Bruce Banner no se parece a ti o las cotorras que ahorran en el Rally de Escritores

De Moisés Lárez
Para Guillermo Geraldo

La verdad es que iba a ver Hulk en vez de escribir esto. No estoy blofeando, ni cayéndolos a cuento. No es mera casualidad. Iba a ver Hulk y por el parecido decidí meterle a esto de una vez.

Mi historia con el negro con leche es tan común como un marrón en la mañana. El pana había ido al mismo concurso que yo, al que lechúamente nos seleccionaron entre doscientos y pico. Si él era un negro con leche, todos lo éramos. Quizá no había negritos, ni marrones, podía haber teteros, como Jessica, que se sacó el primer lugar, o con leche y crema chantillí como Leo Riera que le metió cuento a todo el mundo, dizque si él fuera Dios un día, no sé qué vaina, al final Dariela y la otra pana se la comieron todo y metieron al bicho ahí entre los finalistas.

Yo siempre pensé que Guillermo era de la gente grande, de la otra dirección, Propatria, Palo Verde, la otra, chico. El pana, como todos, lo hacía muy bien. Nunca supe por qué Jessica —que conocía a todo el mundo de atrás, inexplicablemente, para mí, para Víctor Cuotto Drax y para la otra chama que no fue más nunca que era de la católica— le llamaba el Gigante Verde, sí el pana era grande pues, podía ser de la línea 2, pero en realidad era de la 1, pues. Digo, porque la 2 es verdecita, pero en el concurso no había línea 2 ni 1, lo que había era dirección Propatria y Palo Verde, algo más cool, pero más discriminatorio, pues. Quizá había que hacerlo que si los chiquitos línea 1 y los grandes línea 2. Así la línea donde vive Leo Riera iba a tener representación, pero si era así, seguro Noelia se iba a quejar, que ella no estaba representada, ¡pero Noelia, tú eres de Guatire (o Guarenas) y esta vaina es de la Alcaldía Mayor! Dígame Maryfel, la vaina iba a tener que llamarse, Terminal de La Bandera, los que eran grandes y Terminal de Oriente pa’ los chiquitos, así probablemente sí iba a servir, pero alguno iba a decir que nunca había estado en esos terminales, probablemente Paula, margariteña, iba a pelear que qué sentido tiene poner los terminales si eso lo que hace es promover salir de Caracas, si lo que quiere el Rally es que la gente esté adentro y ame la ciudad y tal, entonces, por eso seguro Dariela pensó que lo mejor era poner dirección Propatria y Palo Verde, porque en esas cualquiera se ha montado.
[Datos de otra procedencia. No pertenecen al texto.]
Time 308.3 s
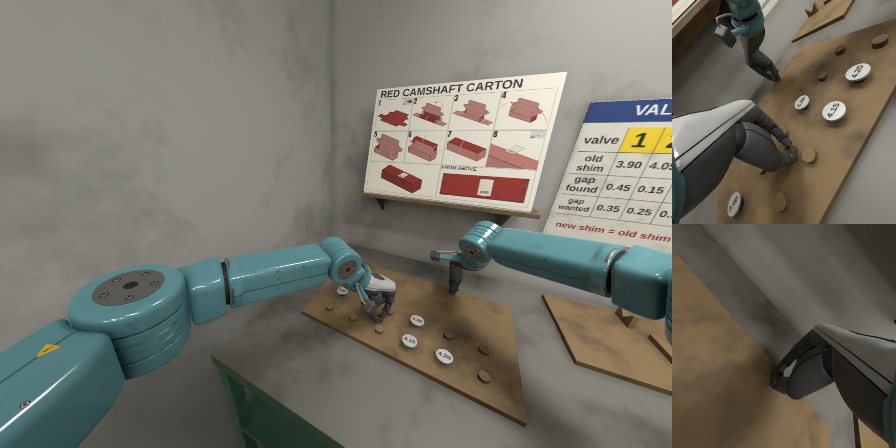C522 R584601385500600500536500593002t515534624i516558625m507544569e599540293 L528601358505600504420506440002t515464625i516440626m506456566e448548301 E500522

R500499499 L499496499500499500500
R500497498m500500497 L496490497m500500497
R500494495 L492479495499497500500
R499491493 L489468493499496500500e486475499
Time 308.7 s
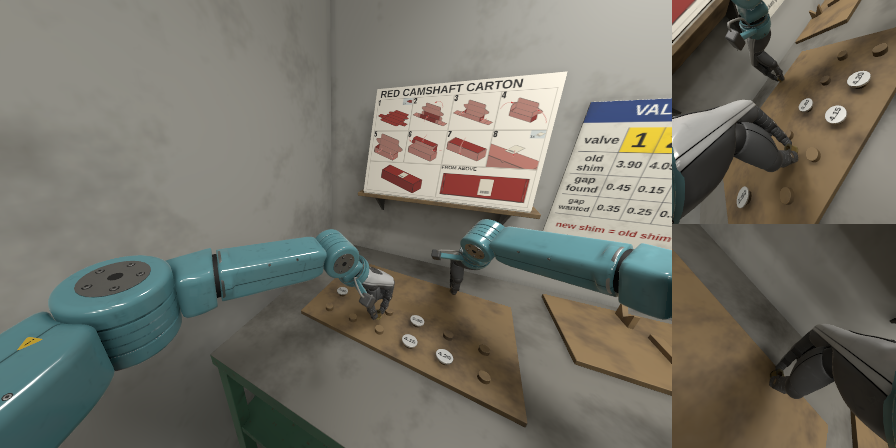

La primera vez que nos reunimos para cuadrar lo de “Letras a Litros”, Gaby tenía pocas expectativas de que viniera gente. Al final la vaina fue tan de pinga que hasta Andrea Gómez vino, una vaina increíble. Ese día apareció Geraldo y yo me enteré que él, como Jessica, no era del mismo lado que nosotros (que Paula Alejandra, el Drax, Gaby Chile). Guillermo llegó tarde, porque vivía cerca. Es verdad, cuando uno vive cerca llega tarde, da sueño, sale uno de último y sale más tarde de lo normal. Creo que Geraldo el día anterior había bebido unas curdas, una vaina bien, como dicen los caraqueños que rumbean los sábados y pagan servicio.

Ese día Jessica, que tenía el número de Geraldo, le dijo el Gigante Verde. Por eso me acordé de él cuando iba a ver Hulk.

Hulk parece buena, he visto la mitad. Es de Ang Lee, el pana que hizo La tormenta de hielo y Brokeback Mountain, la dirección de esta película está arrechísima, para ser de comics me gusta burda.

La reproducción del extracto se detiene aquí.